What would you highlight from your formative years in Catalonia?

In the sixties I experienced a broader vision of a different kind of Spain, which was Catalonia. Those were very important formative years. I remember very well the classes in the central building of the University of Barcelona. and specifically the famous professor Teixidó, who had great prestige. But his course was a “brick,” as people used to say. He taught a very modern from of mathematics that was difficult to understand.

How did you get to know Vic?

It all started at the Monterols university residence, where I met many people from different parts of Catalonia and Spain. At that time it was a formation center only for young people of Opus Dei. Now it is open to all types of students. From Monterols I had the opportunity to go several times to Vic to help out in the apostolic work that was beginning to develop there. This was between 1964 and 1967. I realized how important Vic was in Catalonia and I came to understand Catalan without any problems. Then came the militias in the Talarn camp: two summers of three months and an internship as an ensign of four months also there, in the camp.

St. Josemaría said in Rome in 1971: “Barcelona will produce a lot of fruit because it has suffered a lot,” alluding to the turbulent 1940s marked by misunderstandings about the Work. Could Montse Grases, the young Barcelona-born member of the Work who died of cancer at the age of 17, become the first woman canonized in Opus Dei?

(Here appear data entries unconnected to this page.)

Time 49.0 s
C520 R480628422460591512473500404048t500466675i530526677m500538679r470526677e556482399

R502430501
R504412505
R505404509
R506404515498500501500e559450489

Montse Grases was proclaimed Venerable in 2016. In order to be beatified, the extraordinary character of a favor obtained through her intercession needs to be demonstrated. The office of postulation and the website of the Work receive many stories of favors connected with people’s daily life and plans. Devotion to her is more widespread among young people. I remember that in 2022, on the 80th anniversary of her birth, a group of young people brought 80 white roses to her tomb, in the crypt of the oratory of Santa Maria de Bonaigua, in Barcelona, to thank her for favors received through her intercession. Some interesting cases are being studied, but we are still in the early stages of collecting documentation.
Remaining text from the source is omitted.